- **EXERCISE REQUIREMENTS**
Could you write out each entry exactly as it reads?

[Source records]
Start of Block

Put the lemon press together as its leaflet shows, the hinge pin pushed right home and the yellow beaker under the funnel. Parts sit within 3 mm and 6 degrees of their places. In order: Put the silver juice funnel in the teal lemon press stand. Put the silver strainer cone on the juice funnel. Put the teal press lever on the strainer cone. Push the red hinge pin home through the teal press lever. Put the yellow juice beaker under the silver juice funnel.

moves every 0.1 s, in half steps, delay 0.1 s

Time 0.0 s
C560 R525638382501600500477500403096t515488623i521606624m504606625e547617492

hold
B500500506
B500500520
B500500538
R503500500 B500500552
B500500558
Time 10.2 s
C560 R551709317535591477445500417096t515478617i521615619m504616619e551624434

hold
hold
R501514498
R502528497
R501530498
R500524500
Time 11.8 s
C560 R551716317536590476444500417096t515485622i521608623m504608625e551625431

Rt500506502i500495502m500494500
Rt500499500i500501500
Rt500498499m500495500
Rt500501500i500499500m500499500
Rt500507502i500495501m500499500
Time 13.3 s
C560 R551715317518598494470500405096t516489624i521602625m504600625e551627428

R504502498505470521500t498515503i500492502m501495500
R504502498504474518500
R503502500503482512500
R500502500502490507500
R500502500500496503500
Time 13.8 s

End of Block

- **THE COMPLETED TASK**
Put the lemon press together as its leaflet shows, the hinge pin pushed right home and the yellow beaker under the funnel. Parts sit within 3 mm and 6 degrees of their places. In order: Put the silver juice funnel in the teal lemon press stand. Put the silver strainer cone on the juice funnel. Put the teal press lever on the strainer cone. Push the red hinge pin home through the teal press lever. Put the yellow juice beaker under the silver juice funnel.

moves every 0.1 s, in half steps, delay 0.1 s

Time 0.0 s
C560 R525638382501600500477500403096t515488623i521606624m504606625e547617492

hold
B500500506
B500500520
B500500538
R503500500 B500500552
B500500558
Time 10.2 s
C560 R551709317535591477445500417096t515478617i521615619m504616619e551624434

hold
hold
R501514498
R502528497
R501530498
R500524500
Time 11.8 s
C560 R551716317536590476444500417096t515485622i521608623m504608625e551625431

Rt500506502i500495502m500494500
Rt500499500i500501500
Rt500498499m500495500
Rt500501500i500499500m500499500
Rt500507502i500495501m500499500
Time 13.3 s
C560 R551715317518598494470500405096t516489624i521602625m504600625e551627428

R504502498505470521500t498515503i500492502m501495500
R504502498504474518500
R503502500503482512500
R500502500502490507500
R500502500500496503500
Time 13.8 s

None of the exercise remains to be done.